A researcher affiliated with Elon Musk’s startup xAI has found a new way to both measure and manipulate entrenched preferences and values expressed by artificial intelligence models—including their political views.
The work was led by Dan Hendrycks, director of the nonprofit Center for AI Safety and an adviser to xAI. He suggests that the technique could be used to make popular AI models better reflect the will of the electorate. “Maybe in the future, [a model] could be aligned to the specific user,” Hendrycks told WIRED. But in the meantime, he says, a good default would be using election results to steer the views of AI models. He’s not saying a model should necessarily be “Trump all the way,” but he argues it should be biased toward Trump slightly, “because he won the popular vote.”

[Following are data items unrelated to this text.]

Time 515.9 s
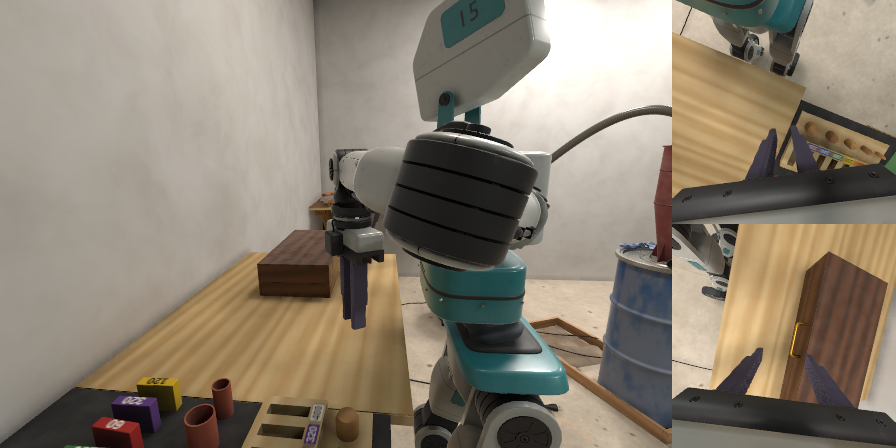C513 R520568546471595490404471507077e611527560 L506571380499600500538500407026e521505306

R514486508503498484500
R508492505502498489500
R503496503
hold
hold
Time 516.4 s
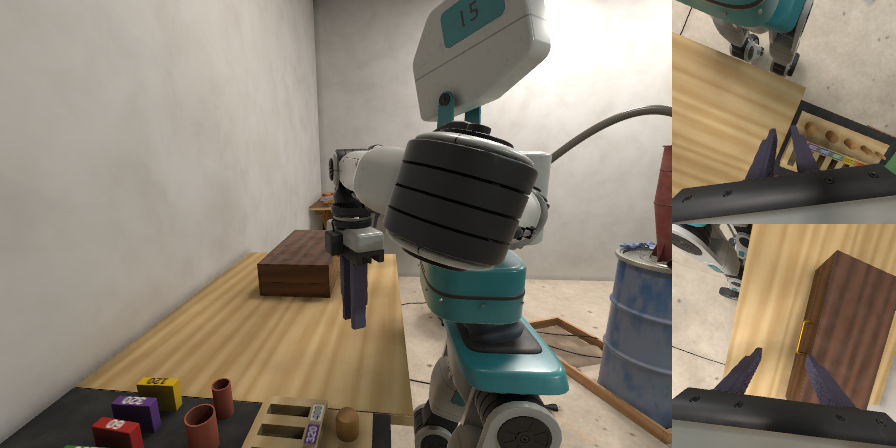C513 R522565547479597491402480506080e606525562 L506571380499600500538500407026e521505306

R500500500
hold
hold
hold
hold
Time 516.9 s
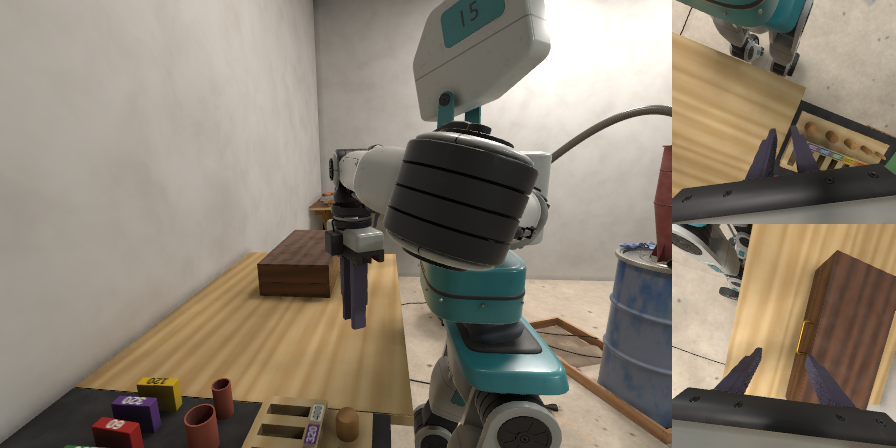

xAI issued a new AI risk framework on February 10 stating that Hendrycks’ utility engineering approach could be used to assess Grok.
Hendrycks led a team from the Center for AI Safety, UC Berkeley, and the University of Pennsylvania that analyzed AI models using a technique borrowed from economics to measure consumers’ preferences for different goods. By testing models across a wide range of hypothetical scenarios, the researchers were able to calculate what’s known as a utility function, a measure of the satisfaction that people derive from a good or service. This allowed them to measure the preferences expressed by different AI models. The researchers determined that they were often consistent rather than haphazard, and showed that these preferences become more ingrained as models get larger and more powerful.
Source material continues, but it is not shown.